Странно: у Матильды было такое ощущение, будто всю жизнь она так и шла за Реми. И никогда ничего больше не делала, а только шла за ним по этой тропинке под палящим солнцем, под жужжание насекомых, а вдали неясной целью маячила река.

Они ни разу не виделись после встречи на ферме, когда Матильда и Бенедикта стояли на слое козьих какашек, ни разу не виделись с той поры, когда появились «а если…», которых стало так много, что и Матильд стало тоже великое множество: смеющихся и плачущих, сомневающихся и уверенных… Должно быть, разлука была и впрямь очень долгой, если она теперь чувствует, как шевелятся ее кнопки. А может быть, мама оставила в своей розовой кофточке специально для дочери рецепт, как растить груди? Она-то знает, у нее они вон какие!.. Впрочем, это совершенно нормально, если мать любит свою дочку и растит ее так, чтобы та стала женщиной.

Когда Реми бросало на крутых поворотах к Матильде и колени их соприкасались, его глаза не раз заглядывали за вырез кофточки. Было похоже, будто они ищут там ответа. Было похоже, будто и Реми тоже слыхал про знаменитый рецепт, который передается от матери к дочери…

— Далеко еще? — спросила Матильда, руки и плечи которой уже могли бы поспорить цветом с розовым верхом купальника, несмотря на все предосторожности, предпринятые мамой, густо намазавшей ее кремом от солнечных ожогов.

— Близко. Уже подходим. Послушай хорошенько! — не оборачиваясь ответил Реми, ну, прямо вылитый командир.

Матильда прислушалась. Сначала совсем ничего не услышала за жужжанием, потом… потом, да, услышала… Река была здесь, совсем близко…

«Послушай хорошенько!» — так сказал Реми. И она поняла, почему он сказал именно так, теперь, когда послушала хорошенько. Потому что река Реми умела делать то, чего не умели делать ни Сена, молча катившая свои воды под мостами Парижа, ни океан, неустанно бившийся кипящими волнами о камни или набегавший на песок: река Реми пела!

Она была певучая — почти как голос самого Реми.

Матильда остановилась. Бенедикта с трудом догнала ее. Обе мамы остались далеко позади. Бенедикта выглядела измученной, но она любит так выглядеть: можно поныть. Поныть, потому что ужасно жарко, потому что ужасно хочется пить, потому что ужасно болят ноги — тенниски сели после того, как их постирали в стиральной машине, а их пришлось постирать, они же все были вымазаны козьими какашками, и все из-за — она просто настаивала на этом «из-за»! — все из-за Реми…

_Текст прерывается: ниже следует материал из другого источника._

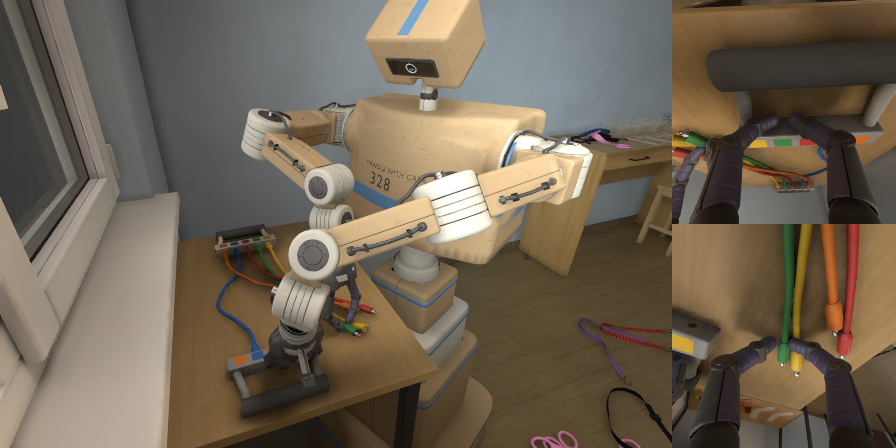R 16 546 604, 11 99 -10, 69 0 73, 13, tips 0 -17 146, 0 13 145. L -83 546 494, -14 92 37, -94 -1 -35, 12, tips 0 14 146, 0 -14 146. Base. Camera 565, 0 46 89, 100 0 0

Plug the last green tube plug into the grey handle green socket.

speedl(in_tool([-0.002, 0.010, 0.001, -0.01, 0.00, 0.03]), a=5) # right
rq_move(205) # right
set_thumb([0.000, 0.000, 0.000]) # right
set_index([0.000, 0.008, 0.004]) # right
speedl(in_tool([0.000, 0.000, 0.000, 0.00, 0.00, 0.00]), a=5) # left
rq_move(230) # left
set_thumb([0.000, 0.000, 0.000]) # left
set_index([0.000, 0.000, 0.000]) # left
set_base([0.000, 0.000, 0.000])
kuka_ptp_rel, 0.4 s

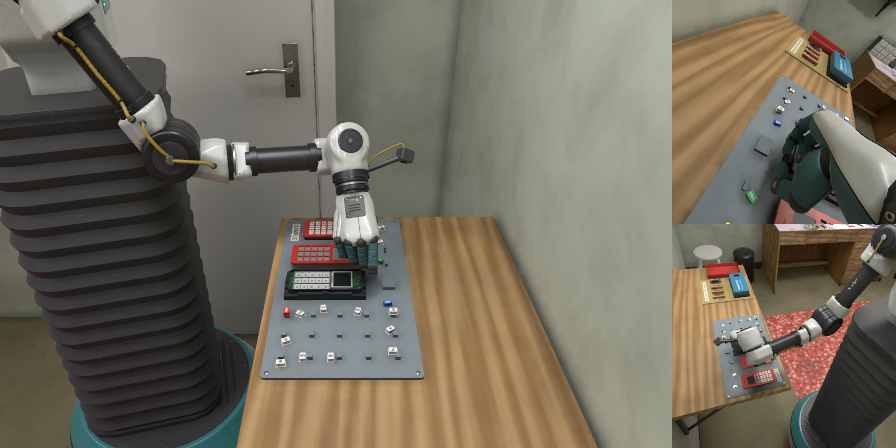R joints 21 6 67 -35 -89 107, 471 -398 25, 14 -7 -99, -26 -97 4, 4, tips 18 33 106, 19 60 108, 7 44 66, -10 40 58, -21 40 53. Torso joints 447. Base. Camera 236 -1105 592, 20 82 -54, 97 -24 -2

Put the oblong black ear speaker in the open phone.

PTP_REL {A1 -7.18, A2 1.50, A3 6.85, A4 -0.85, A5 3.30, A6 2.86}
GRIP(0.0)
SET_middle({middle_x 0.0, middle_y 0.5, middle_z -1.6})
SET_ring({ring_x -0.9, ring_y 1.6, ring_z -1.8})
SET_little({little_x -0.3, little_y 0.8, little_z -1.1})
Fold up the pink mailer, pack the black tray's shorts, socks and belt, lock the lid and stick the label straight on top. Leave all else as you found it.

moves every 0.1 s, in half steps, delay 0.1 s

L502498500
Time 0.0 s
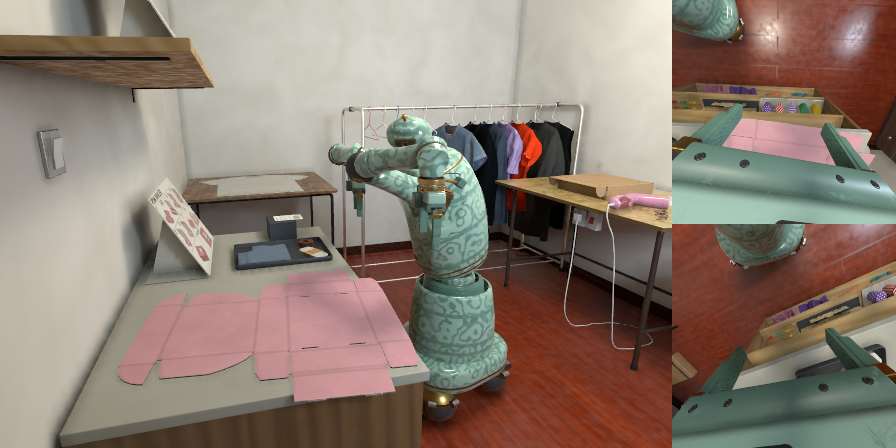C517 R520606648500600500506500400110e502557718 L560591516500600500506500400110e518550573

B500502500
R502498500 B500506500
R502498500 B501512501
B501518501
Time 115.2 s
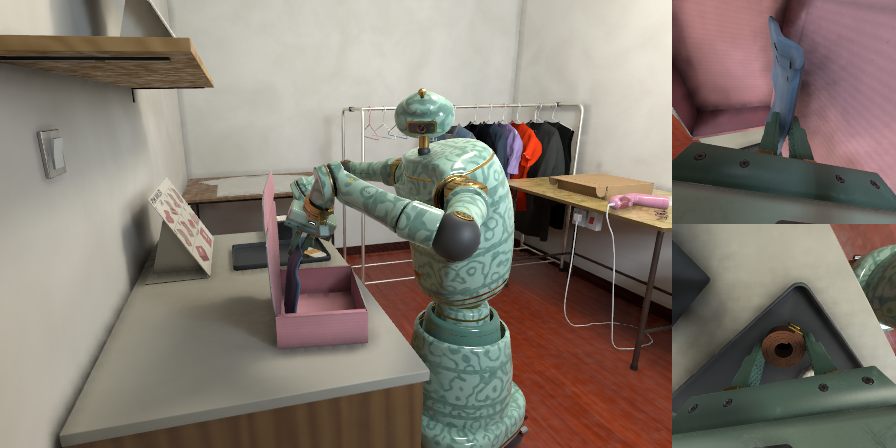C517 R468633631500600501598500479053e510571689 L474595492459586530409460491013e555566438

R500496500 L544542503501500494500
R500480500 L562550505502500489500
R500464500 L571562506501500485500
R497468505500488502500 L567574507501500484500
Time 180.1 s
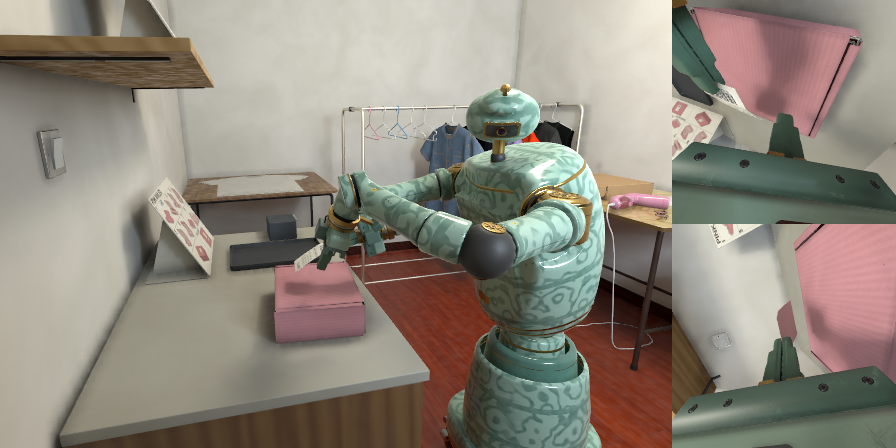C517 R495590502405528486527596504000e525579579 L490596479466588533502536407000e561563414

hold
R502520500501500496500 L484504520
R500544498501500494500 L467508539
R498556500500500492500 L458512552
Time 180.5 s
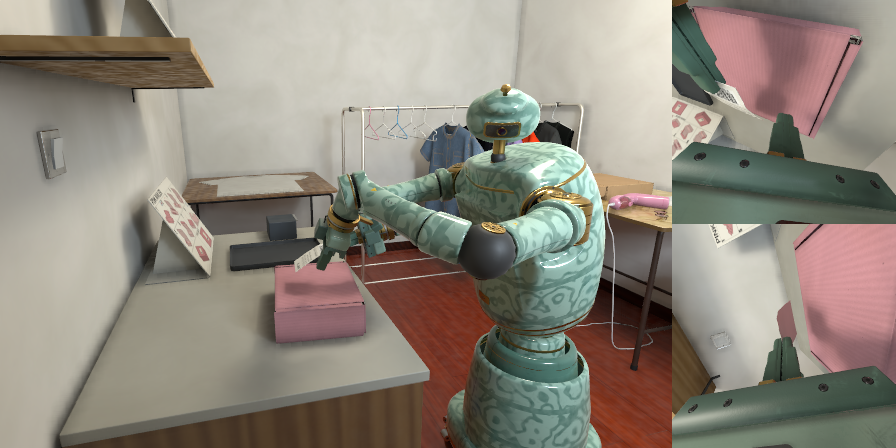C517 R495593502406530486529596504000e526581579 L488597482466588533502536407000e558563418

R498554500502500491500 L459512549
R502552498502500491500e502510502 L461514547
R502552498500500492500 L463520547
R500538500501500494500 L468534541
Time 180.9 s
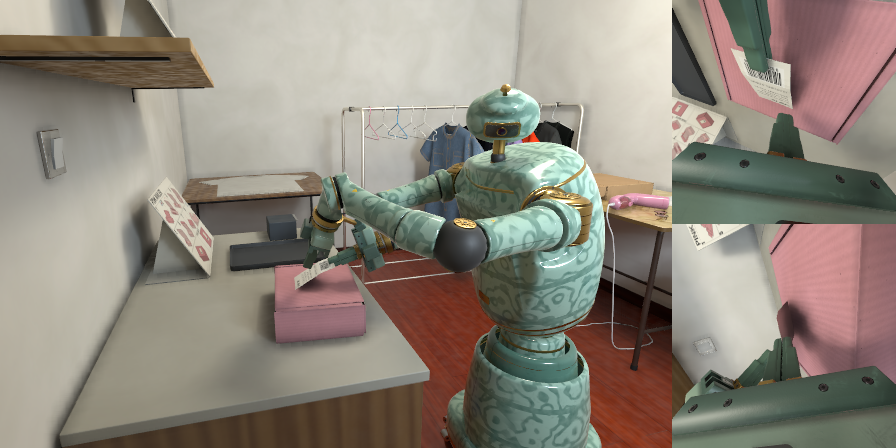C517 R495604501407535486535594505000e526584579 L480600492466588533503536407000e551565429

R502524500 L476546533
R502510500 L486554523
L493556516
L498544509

— Слышала? — прервала ее нытье Матильда.

— Что — слышала? — не поняла ворчунья.

— Река! Ты только послушай, как она поет!

— Господи, вода шумит и все… Тоже мне! И вообще — сколько можно!

Вот. Точь-в-точь — как с подсолнухами. Бенедикта ничего не чувствует, ничего не видит и ничего не слышит. Ни-че-го! И это безнадежно.

Матильда обернулась. Реми вот-вот скроется за деревьями. Бегом. Скорее. Попасть к реке одновременно с ним. Сказать ему, что она слышала, как река поет. Сказать ему… Сказать ему…

Она остановилась на бегу от внезапного потрясения, не в силах двинуться дальше. Перед нею оказалось что-то, подобного чему она никогда прежде не видела. Нет, не так она представляла себе речку, реку… Похожа на большой, широкий ручей, текущий меж крутых, обрывистых берегов с нависающими над водой скалами, похожа на каскад брызг, падающих на миллионы камней, которые отзываются звуками ксилофона… Но все равно больше всего ее потрясло даже не это — больше всего ее потряс вид мальчика, стоявшего на камне посреди струящихся блеском вод, мальчика в темно-синих шортах, сверкающего на солнце…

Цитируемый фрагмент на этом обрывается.